Home Affairs underfunded, overstretched and ‘set up to fail’, says leaked report
Home Affairs’ cyber systems are vulnerable to hacking and frontline officers are not properly trained, according to a damning internal report that says chronic underfunding has undermined the department’s ability to keep Australia safe.
The leaked confidential review into the mega department – responsible for national security, cyber defence and foreign interference among other areas – revealed the department lost 600 employees in a year and more than $2 billion in cost-cutting has stopped it from hiring enough staff.
Malcolm Turnbull announcing the new department in July 2017.Credit:Andrew Meares
The probe into the agency’s budget, conducted by consulting and legal firm Proximity between December 2021 and February 2022, interviewed dozens of top brass including the agency’s secretary Mike Pezullo, who has run the department since its inception.
“From the beginning the department was set up to fail, in terms of its expectations and budget envelope,” an anonymous department official told the investigation.
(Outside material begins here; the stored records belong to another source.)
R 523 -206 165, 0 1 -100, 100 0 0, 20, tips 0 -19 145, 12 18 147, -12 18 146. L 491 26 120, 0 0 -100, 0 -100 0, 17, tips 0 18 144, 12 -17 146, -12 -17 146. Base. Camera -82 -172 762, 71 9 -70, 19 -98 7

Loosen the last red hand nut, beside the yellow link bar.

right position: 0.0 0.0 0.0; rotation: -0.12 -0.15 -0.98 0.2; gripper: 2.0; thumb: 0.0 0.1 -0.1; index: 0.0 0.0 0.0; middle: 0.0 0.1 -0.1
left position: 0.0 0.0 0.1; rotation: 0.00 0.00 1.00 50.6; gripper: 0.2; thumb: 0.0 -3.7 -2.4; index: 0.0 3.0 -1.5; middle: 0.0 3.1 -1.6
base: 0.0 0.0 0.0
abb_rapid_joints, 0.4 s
Home Affairs was created by then-prime minister Malcolm Turnbull in 2017. Peter Dutton was the first minister in charge of the department, which brought together agencies including ASIO and the Australian Border Force. Moderate Liberals including former foreign minister Julie Bishop opposed its creation.
Dutton was previously home affairs minister.Credit:Rhett Wyman
“The financial underpinnings to support the resolution of critical policy and operational issues have not been available. Functions and priorities were never right sized or funded appropriately from the outset,” the report found.
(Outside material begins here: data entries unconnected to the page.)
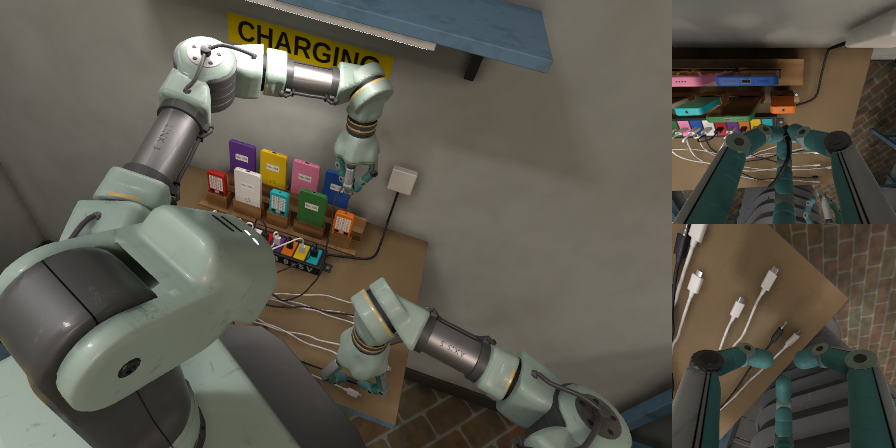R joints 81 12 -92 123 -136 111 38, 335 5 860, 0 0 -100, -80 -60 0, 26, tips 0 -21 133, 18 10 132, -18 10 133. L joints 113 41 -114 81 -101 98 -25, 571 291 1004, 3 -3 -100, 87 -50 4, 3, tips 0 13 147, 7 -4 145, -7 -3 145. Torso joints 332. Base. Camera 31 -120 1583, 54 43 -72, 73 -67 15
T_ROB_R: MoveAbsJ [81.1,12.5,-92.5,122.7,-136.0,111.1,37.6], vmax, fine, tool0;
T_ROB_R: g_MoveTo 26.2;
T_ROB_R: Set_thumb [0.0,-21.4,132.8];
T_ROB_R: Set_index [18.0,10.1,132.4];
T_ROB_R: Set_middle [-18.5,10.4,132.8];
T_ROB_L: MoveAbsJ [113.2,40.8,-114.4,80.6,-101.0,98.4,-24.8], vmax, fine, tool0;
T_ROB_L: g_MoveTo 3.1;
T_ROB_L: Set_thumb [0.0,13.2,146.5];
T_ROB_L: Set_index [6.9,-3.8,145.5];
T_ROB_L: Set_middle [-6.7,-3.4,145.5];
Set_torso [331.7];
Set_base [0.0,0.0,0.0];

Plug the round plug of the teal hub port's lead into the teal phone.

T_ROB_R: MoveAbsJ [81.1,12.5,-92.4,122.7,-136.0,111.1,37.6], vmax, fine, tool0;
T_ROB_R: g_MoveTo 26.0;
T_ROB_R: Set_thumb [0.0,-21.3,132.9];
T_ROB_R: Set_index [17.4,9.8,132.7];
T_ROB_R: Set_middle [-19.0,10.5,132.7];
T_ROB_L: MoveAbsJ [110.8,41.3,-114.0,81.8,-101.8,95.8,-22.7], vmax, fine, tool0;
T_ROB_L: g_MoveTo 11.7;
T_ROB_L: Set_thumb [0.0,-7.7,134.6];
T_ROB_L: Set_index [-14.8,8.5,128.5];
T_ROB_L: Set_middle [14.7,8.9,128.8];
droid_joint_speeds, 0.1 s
“While all agencies are expected to be efficient and balance their budgets according to government direction, the baseline budget situation for the department has become misaligned with its core and far-reaching activities related to keeping Australia safe.”
“A large gap between funding and operation requirements is forcing the department to make tradeoffs between risk tolerance, service delivery quality, and cost.”
Budget documents show Home Affairs’ budget is slated to drop by $500 million over the next year, from $7.8 billion to about $7.3 billion.
Labor MP Julian Hill.Credit:Alex Ellinghausen
While funding has increased in recent years, the report noted the agency’s responsibilities have tripled. It previously managed five key areas including border protection, citizenship and customs. By 2022, it had control of 13 functions including national security policy and operations, cyber policy, critical infrastructure and ethnic affairs/social cohesion.
A Home Affairs spokesman said the agency reviewed base funding annually and sought one-off top-ups “where funding is critical to meet immediate priorities”.
“The Department has a strong record in budget management and has historically reported balanced results despite its complex budget arrangements and has achieved an average financial result within 0.7 per cent of the allocated budget over the eight years to 2021-22,” the spokesman said.
Dutton’s office declined to comment.
The chair of the parliament’s public accounts and audit committee, Julian Hill, said Home Affairs’ top executives had admitted the agency was set up to fail and was compromising national security.
Referring to the poor relationship identified in the review between Home Affairs and the agency responsible for the budget, Hill said: “S***show would be a technical term for a government that gets to the point it commissions an expensive consultant report to referee a dysfunctional fight between Home Affairs and the Finance Department because ministers failed for years to simply do their jobs.”
The review did not identify many examples of the ways in which underfunding harmed its operations. The document says the department struggles to train frontline officers appropriately and has not maintained up-to-date IT systems, including its 30-year-old visa system requiring 17 different screens to process a single visa.
The report also found the department wasted $180 million on a visa system overhaul proposed by the Morrison government.
It is not known if the visa system has been upgraded since the report was written, but Home Affairs Minister Claire O’Neil told the AFR Workforce Summit at the end of February that the visa backlog had been reduced from 1 million to 500,000 over the eight months she had overseen the department.
In the year before the review was conducted 600 staff left the agency, resulting in a “hollowing out of talent”. It had 13,371 staff in 2021, well below the 14,000 staff the agency can purportedly hire under its “average staffing level” cap.